# LeetCode 930: Binary Subarrays With Sum

## Problem Restatement

We are given a binary array `nums` and an integer `goal`.

A binary array means every value is either:

```python
0
```

or:

```python
1
```

We need to count how many non-empty contiguous subarrays have sum exactly equal to `goal`.

A subarray must be continuous. We cannot skip elements.

The official statement asks for the number of non-empty subarrays whose sum is `goal`, where `nums` is binary.
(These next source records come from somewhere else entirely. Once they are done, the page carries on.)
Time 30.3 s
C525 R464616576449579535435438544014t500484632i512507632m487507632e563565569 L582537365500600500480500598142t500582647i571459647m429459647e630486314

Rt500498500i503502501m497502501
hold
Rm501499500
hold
Example cases include `[1,0,1,0,1]` with `goal = 2`, which returns `4`, and `[0,0,0,0,0]` with `goal = 0`, which returns `15`.

## Input and Output

| Item | Meaning |
|---|---|
| Input | A binary array `nums` and an integer `goal` |
| Output | Number of non-empty subarrays with sum `goal` |
| Subarray | A contiguous part of the array |
| Values | Each `nums[i]` is `0` or `1` |

Function shape:

```python
class Solution:
    def numSubarraysWithSum(self, nums: list[int], goal: int) -> int:
        ...
```

## Examples

Example 1:

```python
nums = [1, 0, 1, 0, 1]
goal = 2
```

The valid subarrays are:

```text
[1, 0, 1]
[1, 0, 1, 0]
[0, 1, 0, 1]
[1, 0, 1]
```

There are `4` valid subarrays.

So the answer is:

```python
4
```

Example 2:

```python
nums = [0, 0, 0, 0, 0]
goal = 0
```

Every non-empty subarray has sum `0`.

There are:

```text
5 + 4 + 3 + 2 + 1 = 15
```

valid subarrays.

So the answer is:

```python
15
```

## First Thought: Check Every Subarray

The direct way is to try every starting index and every ending index.

For each start:

1. Keep a running sum.
2. Extend the end index one step at a time.
3. Count the subarray when the running sum equals `goal`.

Code:

```python
class Solution:
    def numSubarraysWithSum(self, nums: list[int], goal: int) -> int:
        n = len(nums)
        ans = 0

        for left in range(n):
            total = 0

            for right in range(left, n):
                total += nums[right]

                if total == goal:
                    ans += 1

        return ans
```

This is correct, but it checks too many subarrays.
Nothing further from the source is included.